Just six months ago, the plucky teenager was caught in the midst of a bitter and highly publicized custody battle and the Bombay high court had granted her custody to her father and stepmother much against her wishes.
So, as soon as she turned a major, Arohi, who aspires to be an aeronautical engineer, returned "home" to King's Circle in Mumbai. Iterating that her bond with her grandparents is much stronger than that with her own father, the youngster is now preparing for her HSC examination.
Dressed in a black T-shirt and jeans, Arohi, explaining her brave decision to run away from home on December 7, said, "I had kept in touch with my grandfather over the phone. Even after my phone was confiscated by my parents, I kept in touch with him through public phones. I wanted to run away on my birthday itself, but my stepmother was in Mumbai at that time. So, I waited for her to begin her journey back to Cuddalore."
Revealing that her college friends had egged her on to listen to her heart, she said, "I took the afternoon bus to Puducherry, which is not very far from Cuddalore. My grandmother's sister lives there. I reached late in the evening and spent the better part of the evening in a public garden."
Despite the bitterness, Arohi refrains from using harsh words against her parents. "I just never felt part of the family. My dad was good to me, but when it came to my stepmother he always took her side. She always treated me badly and favoured my stepsister and brother," she said. Arushi also expressed surprise that her father had made no attempts to contact her this time around. "I want to talk to him. But I will call him only once my exams are over."
Arohi lost her biological mother in 1994, when she was just one-and-a-half-years old. Her father remarried, and she grew up thinking her stepmother was her mother. Only when she turned 10 did she learn about her mother. " I used to see her pictures at the homes of relatives but didn't know who she was. I used even visit my grandfather's home thinking they were just relatives. Everytime I used to see my mom's picture in their house, I used to ask my grandmother about her. But she would only sob, never give me an answer," Arohi said, as her grandmother, sitting across the table, smiled. Arohi finally found out about her mother during her aunt's wedding in 2007.

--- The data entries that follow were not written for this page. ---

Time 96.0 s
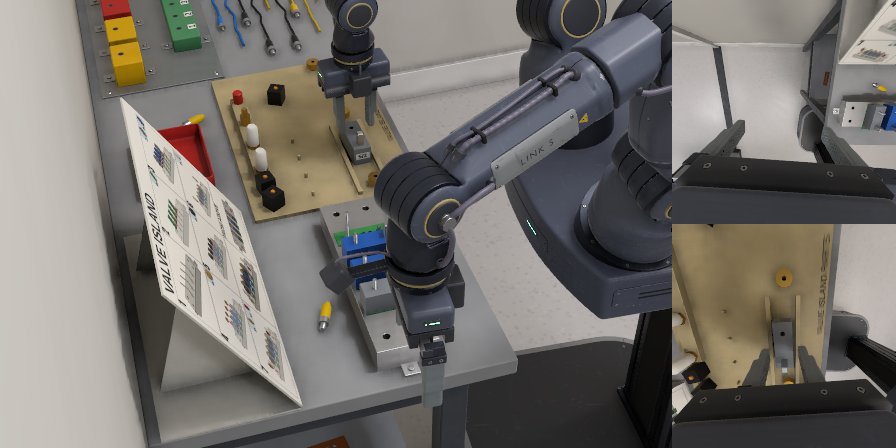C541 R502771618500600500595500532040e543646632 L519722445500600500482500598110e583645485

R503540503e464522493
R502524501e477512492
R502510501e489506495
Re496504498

The fact that her father and stepmother had kept her in the dark about her mom hurt Arohi. And when she turned 14, she called up her grandfather and requested him to take her away from home. So, her grandfather went to her school one day and took her to his home. But there was more to come. Arohi's father and stepmother filed a petition with the child welfare committee (CWC) seeking that the girl be returned to them. But the CWC ruling went in favour of the grandfather, and her parents moved the high court.

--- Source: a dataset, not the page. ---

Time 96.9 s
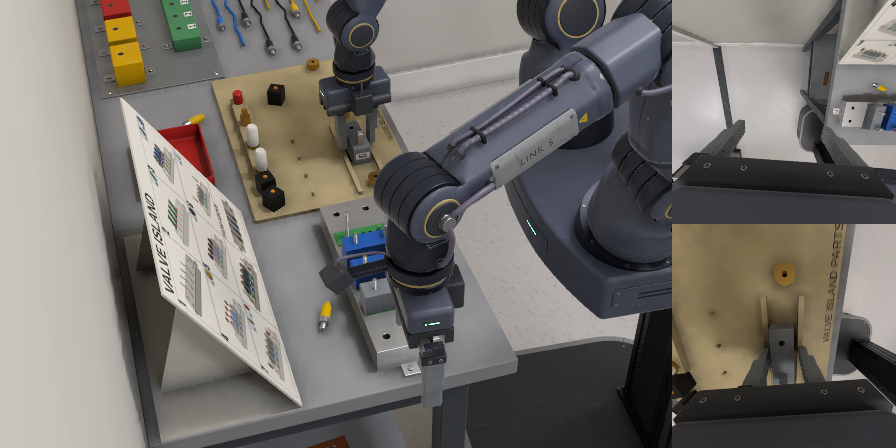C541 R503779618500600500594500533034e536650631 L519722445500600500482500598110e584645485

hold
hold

In their petition, they said they had decided keep the news of her mother a secret until Arohi had reached an appropriate age to cope with the truth. The Bombay high court on April 20 ordered that Arohi be sent back to her parents. Just a fortnight after the court order, when Arohi returned to her father's home in Chunabhatti, her stepmother told her that she and her two step siblings were going to visit their father in Cuddalore where he worked. "But I was shocked when, on my arrival, my father told me that we were to settle down in Cuddalore permanently. Even though I was unhappy with the court order, I was happy that I was still close to my grandparents. This seemed like a well thought out plan to keep me away from them," she said. Arohi, who had failed her HSC exams, due to the stress then enrolled in a diploma course in a college in Cuddalore.